Pulmonology Section, Department of Pediatrics, University of Arkansas for Medical Sciences/COM and Pediatric Aerosol Research Laboratory at ACHRI, Little Rock, Arkansas 72202, USA.
J Aerosol Med Pulm Drug Deliv. 2010 Dec;23(6):397-404. doi: 10.1089/jamp.2010.0834. Epub 2010 Oct 19.
Cooling the Next Generation Impactor (NGI) is recommended to minimize evaporation due to heat transfer from impactor to aerosols when evaluating nebulized solutions.
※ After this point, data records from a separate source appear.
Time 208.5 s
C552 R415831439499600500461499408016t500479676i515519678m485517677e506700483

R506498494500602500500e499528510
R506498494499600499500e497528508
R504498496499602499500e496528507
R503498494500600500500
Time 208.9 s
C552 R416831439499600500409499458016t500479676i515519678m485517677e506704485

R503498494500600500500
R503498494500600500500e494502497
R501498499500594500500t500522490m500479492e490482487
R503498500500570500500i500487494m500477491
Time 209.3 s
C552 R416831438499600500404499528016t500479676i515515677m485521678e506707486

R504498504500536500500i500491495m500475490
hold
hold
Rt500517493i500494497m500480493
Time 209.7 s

This methodology increases testing time for serial testing procedures. We hypothesize that after an initial prolonged cooling time, experiments could be repeated after shorter recooling times without sacrificing accuracy.
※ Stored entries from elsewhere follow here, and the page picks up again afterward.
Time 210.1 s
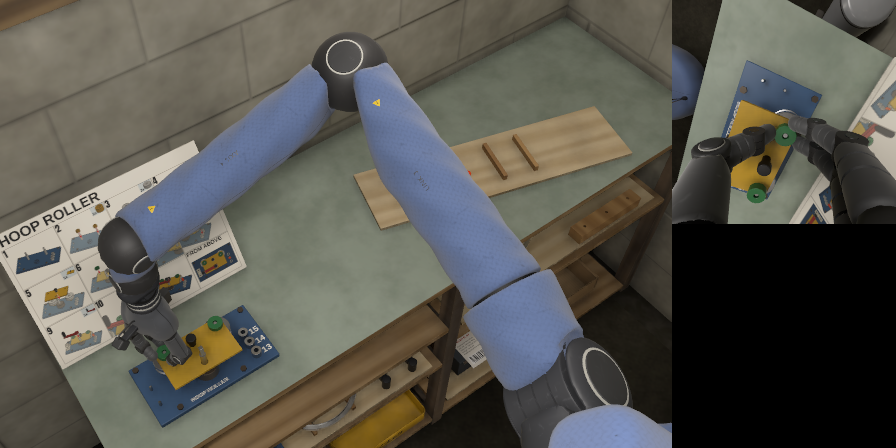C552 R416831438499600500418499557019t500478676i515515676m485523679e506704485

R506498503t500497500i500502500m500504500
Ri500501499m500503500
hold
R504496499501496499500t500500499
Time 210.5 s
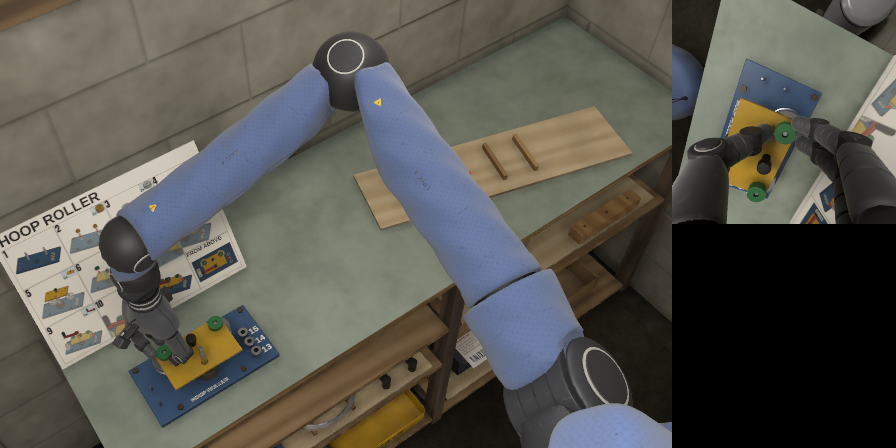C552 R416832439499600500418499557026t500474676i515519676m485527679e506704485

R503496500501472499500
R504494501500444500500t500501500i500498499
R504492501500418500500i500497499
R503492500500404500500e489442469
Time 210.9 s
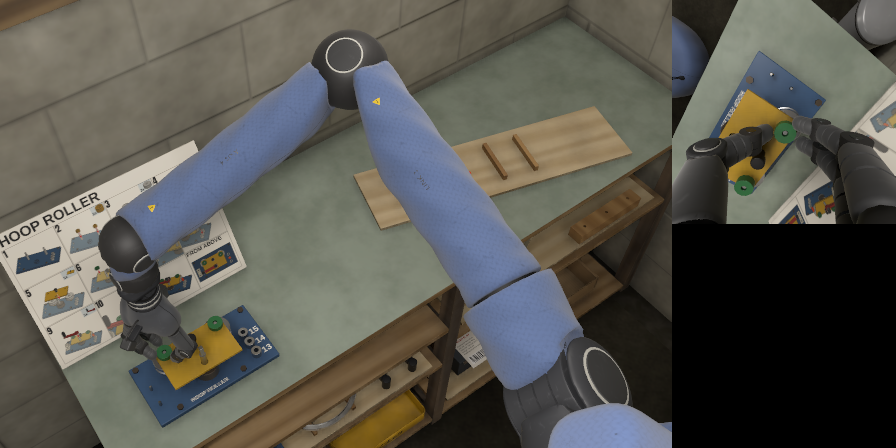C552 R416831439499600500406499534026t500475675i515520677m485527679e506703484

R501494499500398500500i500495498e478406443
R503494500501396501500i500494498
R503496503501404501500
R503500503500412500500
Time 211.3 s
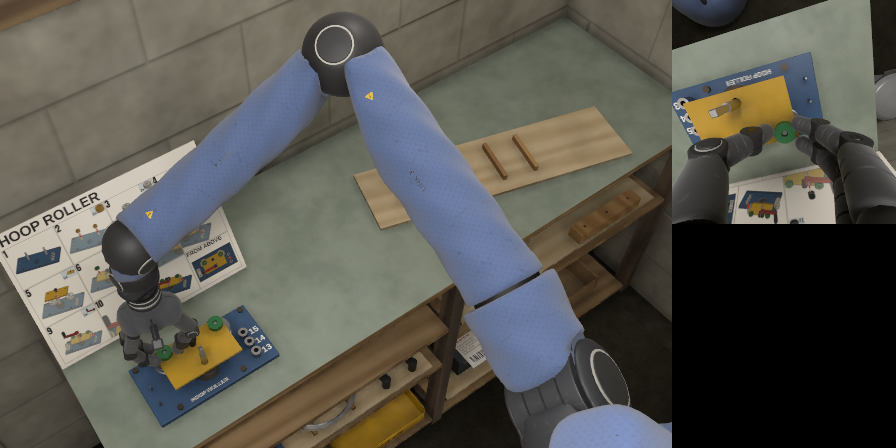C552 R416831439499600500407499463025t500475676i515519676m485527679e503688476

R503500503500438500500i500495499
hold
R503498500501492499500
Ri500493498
Three units of continuous output (HUDSON) and breath enhanced (PARI LC Plus) nebulizers were operated (6 L/min) with albuterol solution (2.5 mg/3 mL) into a cooled (4°C) NGI (internal and external filters) calibrated at 15 L/min. Mass median aerodynamic diameter (MMAD), geometric standard deviation (GSD), % particles <5 μm (P%<5), and % particles 1-3 μm (P%1-3) were compared with three different protocols. Initial cooling of the NGI (90 min for all protocols) was followed by two measurements with recooling intervals of either 90 and 90 (protocol A), 60 and 60 (protocol B), or 30 and 30 min (protocol C). Albuterol was diluted and measured by spectrophotometry (276 nm).
MMAD, GSD, P%<5, and P%1-3 for first measurements of all protocols (n = 9) were: 3.47 ± 0.21 μm, 2.31 ± 0.07, 67.3 ± 2.6%, and 40 ± 2.3% (PARI) and 4.56 ± 0.35 μm, 2.16 ± 0.08, 54 ± 3.7%, and 22.4 ± 2.8% (HUDSON). No differences were found between cooling protocols (p > 0.05). Percentage of variation from first measurement ranged from: -3.9 to +2.1% (PARI) and -4.1 to +2.9% (HUDSON) for MMAD; -5.6 to +2.6% (PARI) and -4.9 to +1.9% (HUDSON) for GSD; 0 to +4.6% (PARI) and -3.7% to +5.7% (HUDSON) for P%<5; and -2.4 to +5.2% (PARI) and -1.8 to +4.9% (HUDSON) for P%1-3.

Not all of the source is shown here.